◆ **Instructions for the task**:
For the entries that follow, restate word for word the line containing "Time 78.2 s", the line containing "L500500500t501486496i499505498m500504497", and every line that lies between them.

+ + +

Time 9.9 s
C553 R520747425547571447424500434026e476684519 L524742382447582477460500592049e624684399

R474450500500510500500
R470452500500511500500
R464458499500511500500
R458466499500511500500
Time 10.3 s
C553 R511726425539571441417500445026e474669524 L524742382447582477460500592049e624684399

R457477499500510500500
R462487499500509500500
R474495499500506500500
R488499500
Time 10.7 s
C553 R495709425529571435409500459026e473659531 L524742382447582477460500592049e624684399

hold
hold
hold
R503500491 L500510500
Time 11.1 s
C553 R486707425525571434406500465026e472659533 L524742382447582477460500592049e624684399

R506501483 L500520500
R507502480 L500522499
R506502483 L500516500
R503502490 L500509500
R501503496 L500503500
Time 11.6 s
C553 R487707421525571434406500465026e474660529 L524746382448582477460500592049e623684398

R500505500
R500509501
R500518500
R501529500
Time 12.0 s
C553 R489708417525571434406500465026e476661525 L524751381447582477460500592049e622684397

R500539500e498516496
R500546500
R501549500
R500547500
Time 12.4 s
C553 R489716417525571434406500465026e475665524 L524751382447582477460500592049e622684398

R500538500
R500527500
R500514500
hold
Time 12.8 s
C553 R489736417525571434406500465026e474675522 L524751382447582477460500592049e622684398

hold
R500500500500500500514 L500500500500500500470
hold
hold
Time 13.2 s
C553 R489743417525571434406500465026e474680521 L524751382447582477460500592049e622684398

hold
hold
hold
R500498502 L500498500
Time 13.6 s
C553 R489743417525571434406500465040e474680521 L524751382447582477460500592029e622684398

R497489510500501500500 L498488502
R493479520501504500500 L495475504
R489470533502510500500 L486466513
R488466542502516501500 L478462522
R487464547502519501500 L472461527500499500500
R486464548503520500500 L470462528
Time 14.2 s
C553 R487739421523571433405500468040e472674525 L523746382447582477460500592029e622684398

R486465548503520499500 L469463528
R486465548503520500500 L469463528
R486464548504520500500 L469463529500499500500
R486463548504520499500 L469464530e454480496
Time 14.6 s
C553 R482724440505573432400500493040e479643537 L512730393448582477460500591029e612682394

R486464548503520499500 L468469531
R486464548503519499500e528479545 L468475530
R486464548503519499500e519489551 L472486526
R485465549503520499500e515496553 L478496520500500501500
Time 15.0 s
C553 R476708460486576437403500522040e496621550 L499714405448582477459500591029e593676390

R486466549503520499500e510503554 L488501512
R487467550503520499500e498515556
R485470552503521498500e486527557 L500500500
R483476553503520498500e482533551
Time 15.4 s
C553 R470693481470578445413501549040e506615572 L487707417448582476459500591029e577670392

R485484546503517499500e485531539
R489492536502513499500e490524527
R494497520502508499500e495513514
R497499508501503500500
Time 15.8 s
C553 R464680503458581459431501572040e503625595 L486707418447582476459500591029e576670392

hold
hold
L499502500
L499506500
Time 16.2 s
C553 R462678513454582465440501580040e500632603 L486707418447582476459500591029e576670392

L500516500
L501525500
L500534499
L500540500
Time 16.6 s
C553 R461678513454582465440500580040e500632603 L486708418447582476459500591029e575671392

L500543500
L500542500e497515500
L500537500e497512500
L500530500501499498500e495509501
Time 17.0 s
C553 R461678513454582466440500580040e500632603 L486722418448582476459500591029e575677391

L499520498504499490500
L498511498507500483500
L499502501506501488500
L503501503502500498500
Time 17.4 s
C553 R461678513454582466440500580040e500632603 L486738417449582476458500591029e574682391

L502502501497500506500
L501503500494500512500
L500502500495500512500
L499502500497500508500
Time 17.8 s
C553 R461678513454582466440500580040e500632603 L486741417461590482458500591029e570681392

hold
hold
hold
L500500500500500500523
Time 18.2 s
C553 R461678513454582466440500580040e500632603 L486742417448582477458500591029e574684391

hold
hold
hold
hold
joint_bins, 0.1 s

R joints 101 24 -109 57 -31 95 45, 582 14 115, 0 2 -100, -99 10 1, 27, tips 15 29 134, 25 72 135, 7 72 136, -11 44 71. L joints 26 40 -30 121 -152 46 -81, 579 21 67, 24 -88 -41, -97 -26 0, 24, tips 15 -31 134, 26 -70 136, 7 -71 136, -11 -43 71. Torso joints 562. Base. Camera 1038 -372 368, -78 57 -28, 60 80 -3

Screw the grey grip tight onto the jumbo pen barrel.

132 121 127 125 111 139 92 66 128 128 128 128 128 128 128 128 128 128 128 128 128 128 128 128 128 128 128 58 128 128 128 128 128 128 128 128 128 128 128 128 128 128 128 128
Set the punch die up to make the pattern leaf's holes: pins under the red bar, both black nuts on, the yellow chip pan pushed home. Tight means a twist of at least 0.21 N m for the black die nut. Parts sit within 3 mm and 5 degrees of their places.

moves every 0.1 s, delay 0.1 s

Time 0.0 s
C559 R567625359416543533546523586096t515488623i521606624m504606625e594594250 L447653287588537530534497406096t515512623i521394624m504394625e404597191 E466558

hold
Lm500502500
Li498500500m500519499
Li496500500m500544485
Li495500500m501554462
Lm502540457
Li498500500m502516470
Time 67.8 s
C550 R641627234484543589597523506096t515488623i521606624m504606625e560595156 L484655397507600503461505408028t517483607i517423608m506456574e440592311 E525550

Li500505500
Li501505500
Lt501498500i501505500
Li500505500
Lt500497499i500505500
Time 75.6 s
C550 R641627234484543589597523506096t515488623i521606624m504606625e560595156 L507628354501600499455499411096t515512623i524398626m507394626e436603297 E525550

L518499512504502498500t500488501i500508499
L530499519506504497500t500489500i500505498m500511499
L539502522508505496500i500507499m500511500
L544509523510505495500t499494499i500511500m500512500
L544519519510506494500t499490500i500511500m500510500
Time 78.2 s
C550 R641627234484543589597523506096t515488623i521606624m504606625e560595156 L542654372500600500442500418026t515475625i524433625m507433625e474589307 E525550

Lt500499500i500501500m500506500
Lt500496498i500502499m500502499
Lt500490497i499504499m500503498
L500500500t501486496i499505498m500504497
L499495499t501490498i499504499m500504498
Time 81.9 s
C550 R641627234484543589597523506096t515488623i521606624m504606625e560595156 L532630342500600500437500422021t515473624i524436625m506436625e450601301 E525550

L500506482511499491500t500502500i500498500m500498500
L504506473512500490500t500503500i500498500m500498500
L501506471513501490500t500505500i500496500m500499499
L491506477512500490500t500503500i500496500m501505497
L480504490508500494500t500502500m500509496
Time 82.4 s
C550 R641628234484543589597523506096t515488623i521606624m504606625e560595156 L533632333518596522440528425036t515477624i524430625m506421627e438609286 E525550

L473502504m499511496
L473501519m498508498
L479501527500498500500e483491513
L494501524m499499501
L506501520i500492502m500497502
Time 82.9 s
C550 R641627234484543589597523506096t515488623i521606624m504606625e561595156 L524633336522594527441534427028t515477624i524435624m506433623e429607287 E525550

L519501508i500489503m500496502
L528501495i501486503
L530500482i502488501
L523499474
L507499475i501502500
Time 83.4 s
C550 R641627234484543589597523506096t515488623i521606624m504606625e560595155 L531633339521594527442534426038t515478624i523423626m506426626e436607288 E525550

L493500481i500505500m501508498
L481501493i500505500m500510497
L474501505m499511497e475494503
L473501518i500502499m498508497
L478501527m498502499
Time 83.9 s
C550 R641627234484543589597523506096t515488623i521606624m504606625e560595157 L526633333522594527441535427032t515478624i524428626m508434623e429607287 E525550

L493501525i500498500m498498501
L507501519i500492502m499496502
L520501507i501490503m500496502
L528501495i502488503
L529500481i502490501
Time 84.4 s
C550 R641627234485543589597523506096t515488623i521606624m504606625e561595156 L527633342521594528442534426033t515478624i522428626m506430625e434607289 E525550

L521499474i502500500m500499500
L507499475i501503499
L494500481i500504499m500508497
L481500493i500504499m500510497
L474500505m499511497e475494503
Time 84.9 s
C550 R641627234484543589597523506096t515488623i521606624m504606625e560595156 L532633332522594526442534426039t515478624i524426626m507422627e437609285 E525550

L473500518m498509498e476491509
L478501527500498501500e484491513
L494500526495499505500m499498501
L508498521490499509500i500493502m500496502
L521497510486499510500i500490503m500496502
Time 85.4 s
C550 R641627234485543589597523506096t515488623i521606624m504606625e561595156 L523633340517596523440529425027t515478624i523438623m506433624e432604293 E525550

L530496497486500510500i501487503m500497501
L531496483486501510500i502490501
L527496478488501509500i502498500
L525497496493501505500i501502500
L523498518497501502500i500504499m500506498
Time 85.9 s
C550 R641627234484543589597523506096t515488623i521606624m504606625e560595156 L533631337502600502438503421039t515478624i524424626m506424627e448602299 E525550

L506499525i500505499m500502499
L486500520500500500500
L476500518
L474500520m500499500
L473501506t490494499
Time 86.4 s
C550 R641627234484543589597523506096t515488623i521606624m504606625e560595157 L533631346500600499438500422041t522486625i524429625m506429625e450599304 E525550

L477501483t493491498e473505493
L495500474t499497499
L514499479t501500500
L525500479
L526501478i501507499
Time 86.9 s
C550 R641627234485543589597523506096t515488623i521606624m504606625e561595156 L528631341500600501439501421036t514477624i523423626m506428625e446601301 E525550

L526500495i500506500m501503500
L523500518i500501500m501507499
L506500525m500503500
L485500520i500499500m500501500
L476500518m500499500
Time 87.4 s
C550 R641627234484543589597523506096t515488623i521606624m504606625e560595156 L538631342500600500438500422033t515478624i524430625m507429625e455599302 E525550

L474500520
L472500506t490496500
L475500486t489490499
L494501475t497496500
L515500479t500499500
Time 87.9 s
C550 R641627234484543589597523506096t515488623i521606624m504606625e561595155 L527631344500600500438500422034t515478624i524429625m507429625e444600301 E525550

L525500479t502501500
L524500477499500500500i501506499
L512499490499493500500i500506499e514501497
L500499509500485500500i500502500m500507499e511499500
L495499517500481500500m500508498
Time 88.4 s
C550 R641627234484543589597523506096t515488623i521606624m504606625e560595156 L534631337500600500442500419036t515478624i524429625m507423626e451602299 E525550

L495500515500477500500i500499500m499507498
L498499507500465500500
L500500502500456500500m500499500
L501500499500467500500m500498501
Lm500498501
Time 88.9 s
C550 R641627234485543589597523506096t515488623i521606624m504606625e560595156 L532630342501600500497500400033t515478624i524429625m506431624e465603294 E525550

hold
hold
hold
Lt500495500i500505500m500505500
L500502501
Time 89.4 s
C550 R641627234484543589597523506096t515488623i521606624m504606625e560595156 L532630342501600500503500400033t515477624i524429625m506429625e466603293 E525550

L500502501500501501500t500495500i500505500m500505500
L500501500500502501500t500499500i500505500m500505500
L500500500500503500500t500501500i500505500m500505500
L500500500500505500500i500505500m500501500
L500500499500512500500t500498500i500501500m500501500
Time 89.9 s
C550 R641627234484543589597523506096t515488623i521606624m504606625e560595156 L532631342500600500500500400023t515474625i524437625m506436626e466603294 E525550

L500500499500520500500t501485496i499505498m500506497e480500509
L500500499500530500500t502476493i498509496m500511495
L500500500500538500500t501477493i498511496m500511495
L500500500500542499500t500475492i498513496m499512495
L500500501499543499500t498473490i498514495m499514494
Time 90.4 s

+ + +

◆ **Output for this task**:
Time 78.2 s
C550 R641627234484543589597523506096t515488623i521606624m504606625e560595156 L542654372500600500442500418026t515475625i524433625m507433625e474589307 E525550

Lt500499500i500501500m500506500
Lt500496498i500502499m500502499
Lt500490497i499504499m500503498
L500500500t501486496i499505498m500504497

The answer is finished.